We are now in the process of phased implementation of our pain assessment model within the broader UW Medicine clinics that also treat a sizeable population of patients with chronic pain conditions (e.g., chronic fatigue clinic, sleep medicine, family medicine, orthopedics). The data acquired will be aggregated within a pain registry and used to evaluate the clinical effectiveness and cost-effectiveness of various treatments, determine the characteristics of patients who are most likely to benefit from the treatments available (responder analyses), be used by hospital administrators to determine how best to focus limited resources, and be used by payers to establish the most cost-effective treatments to guide their decisions regarding reimbursement .

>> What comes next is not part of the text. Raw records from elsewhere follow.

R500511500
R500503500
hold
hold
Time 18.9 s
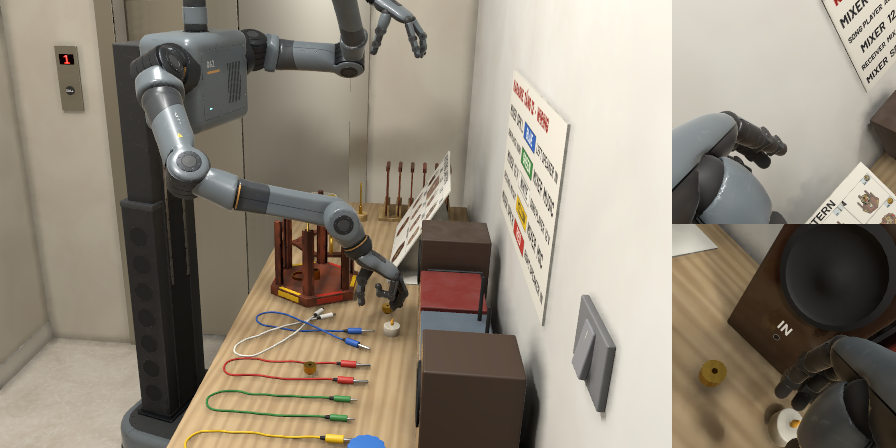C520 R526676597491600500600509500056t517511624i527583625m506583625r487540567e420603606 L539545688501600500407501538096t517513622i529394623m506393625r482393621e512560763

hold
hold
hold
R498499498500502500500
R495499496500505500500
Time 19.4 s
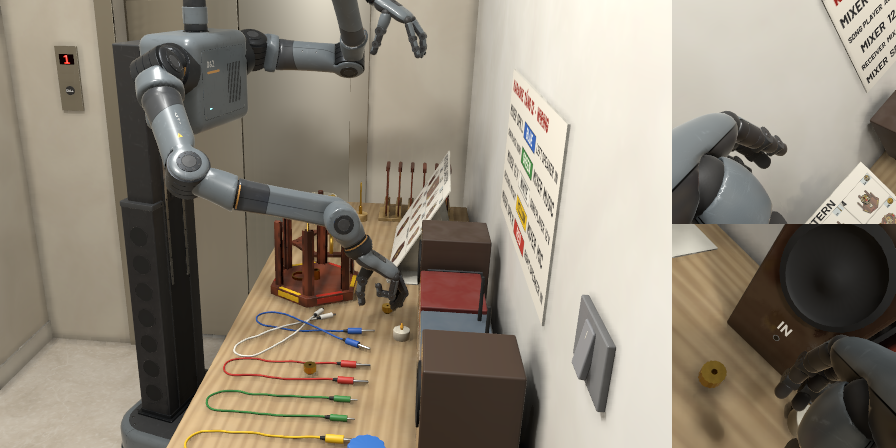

As described earlier, the implementation of the AMDG guidelines has been associated with reduced opioid-related morbidity and mortality, but to be optimally effective, guidelines should be paired with provider education as well as measurement-based feedback that providers can use in their daily practice. Thus, one underlying goal of our longitudinal patient-reported outcomes system is to provide up-to-date feedback to clinicians on a relevant set of outcome measures to help them understand the complexity of their chronic pain patients as the first step toward improving opioid monitoring and health care for this population.
The substantial increase in the frequency of prescribing opioid medications, and dramatic rise in mortality, morbidity, misuse, and abuse of opioid medications seen over the last decade are a symptom of the lack of effective opioid management and delivery of chronic pain care in our country. We argue that an integrated, collaborative, and measurement-based approach to opioid management is needed for optimizing care for individuals with pain. Our guiding principles are: 1) promoting efficient, clinically effective, and cost-effective quality of care, not quantity of services; 2) helping patients regain control of their lives; 3) enhancing the value and impact of pain care guidelines and protocols; 4) expanding knowledge through research, development, and testing of models of health care delivery; and 5) disseminating knowledge by presentations and local, national, and international meetings and publications. The UW Model of Pain Management puts these guiding principles into practice through a collaborative pain program that is patient-centered, measurement-based, and value-oriented, utilizing state-of-the-art tools to optimize patient care and cost containment. A central ingredient underlying the entire model is continuous evaluation and refinement. By emphasizing accountable care, with the operative word being “count,” we will use data acquired in a continuing effort of improvement of quality, balance of resources, and cost.